Your health care provider will ask about your history of lung disease and perform a physical exam. They can also measure the level of certain gases in your blood. To measure gases such as oxygen and carbon dioxide, a technician collects a blood sample and analyzes it in a laboratory. Medical imaging is the most common way to diagnose a collapsed lung. Usually, you will have a chest X-ray. But you may have a Computed Tomography scan
or ultrasound.

Treatment of Pneumothorax

The goal of treating a pneumothorax is to relieve pressure on your lungs, which can cause them to expand again. Depending on the cause of the pneumothorax, another goal may be to prevent a recurrence. How to achieve these goals depends on the severity of the lung collapse and sometimes your overall health.
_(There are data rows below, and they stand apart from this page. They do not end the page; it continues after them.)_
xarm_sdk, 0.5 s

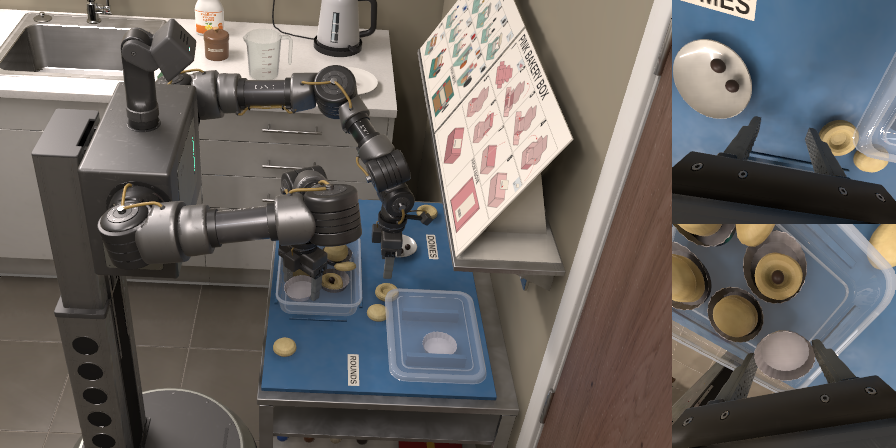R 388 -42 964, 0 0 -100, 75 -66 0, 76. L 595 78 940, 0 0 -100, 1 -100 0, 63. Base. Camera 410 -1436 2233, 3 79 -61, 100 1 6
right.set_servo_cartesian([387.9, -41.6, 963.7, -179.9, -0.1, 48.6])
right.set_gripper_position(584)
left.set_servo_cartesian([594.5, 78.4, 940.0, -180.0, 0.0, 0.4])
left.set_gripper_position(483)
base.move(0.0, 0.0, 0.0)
You might receive supplemental oxygen therapy to speed up air reabsorption and lung expansion.

Observation

If only a small part of your lung has collapsed, your doctor may simply monitor your condition with a series of chest X-rays until the excess air is completely absorbed and The lung should not expand again. This may take several weeks.

Needle aspiration or chest tube insertion

If a large part of your lung has collapsed, a needle or chest tube will likely be used to remove the excess air.
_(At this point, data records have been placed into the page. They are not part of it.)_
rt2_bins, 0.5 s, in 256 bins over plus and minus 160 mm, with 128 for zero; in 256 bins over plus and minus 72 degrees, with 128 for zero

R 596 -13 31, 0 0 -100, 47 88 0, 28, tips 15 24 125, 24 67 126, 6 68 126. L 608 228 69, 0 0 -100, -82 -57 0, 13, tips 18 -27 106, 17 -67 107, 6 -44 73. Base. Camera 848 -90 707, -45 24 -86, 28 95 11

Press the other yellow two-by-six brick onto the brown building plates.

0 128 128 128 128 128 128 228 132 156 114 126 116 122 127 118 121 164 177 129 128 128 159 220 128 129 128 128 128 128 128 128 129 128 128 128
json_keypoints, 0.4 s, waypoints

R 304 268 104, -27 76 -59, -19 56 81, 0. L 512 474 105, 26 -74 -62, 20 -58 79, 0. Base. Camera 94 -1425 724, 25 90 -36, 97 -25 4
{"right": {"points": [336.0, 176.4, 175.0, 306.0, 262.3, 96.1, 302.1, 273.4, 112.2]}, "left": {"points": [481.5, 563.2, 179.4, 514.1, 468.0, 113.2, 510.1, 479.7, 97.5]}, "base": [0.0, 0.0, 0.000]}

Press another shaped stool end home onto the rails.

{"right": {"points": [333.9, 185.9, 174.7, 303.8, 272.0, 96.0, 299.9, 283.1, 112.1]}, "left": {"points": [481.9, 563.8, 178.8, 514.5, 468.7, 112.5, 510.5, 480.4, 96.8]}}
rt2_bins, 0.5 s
  1. The desire for a needle. A hollow needle with a small flexible tube (catheter) is inserted into the air-filled space between the ribs to press on the collapsed lung. Then the doctor removes the needle, attaches the syringe to the catheter, and expels the excess air. The catheter may be left in place for a few hours to re-expand the lungs and ensure that the pneumothorax does not reoccur.
  2. Chest tube insertion. A flexible chest tube is inserted into the air-filled space and may be connected to a one-way valve device that continuously removes air from the chest cavity until your lungs re-expand and heals.

Non-surgical repair

If a chest tube does not re-expand your lungs, non-surgical options to close the air leak may include:

  1. Using a substance to irritate the tissues around the lungs so they stick together and stop any leakage. This can be done through a chest tube, but it can also be done during surgery.
  2. Draw blood from your arm and put it into a chest tube. The blood forms a fibrous patch over the lung (autologous blood patch), sealing the air leak.
  3. Passing a thin tube (bronchoscope) down your throat and into your lungs and inserting a one-way valve to see your lungs and airways. The valve allows the lungs to re-expand and repair the air leak.

Surgery

Sometimes surgery may be necessary to stop the air leak. In most cases, surgery can be performed through a small incision, using a small fiber optic camera and narrow, long surgical tools. The surgeon will look for a leaky site or ruptured air sac and close it. Rarely, the surgeon will need to make a large incision between the ribs to gain better access to multiple or large air leaks.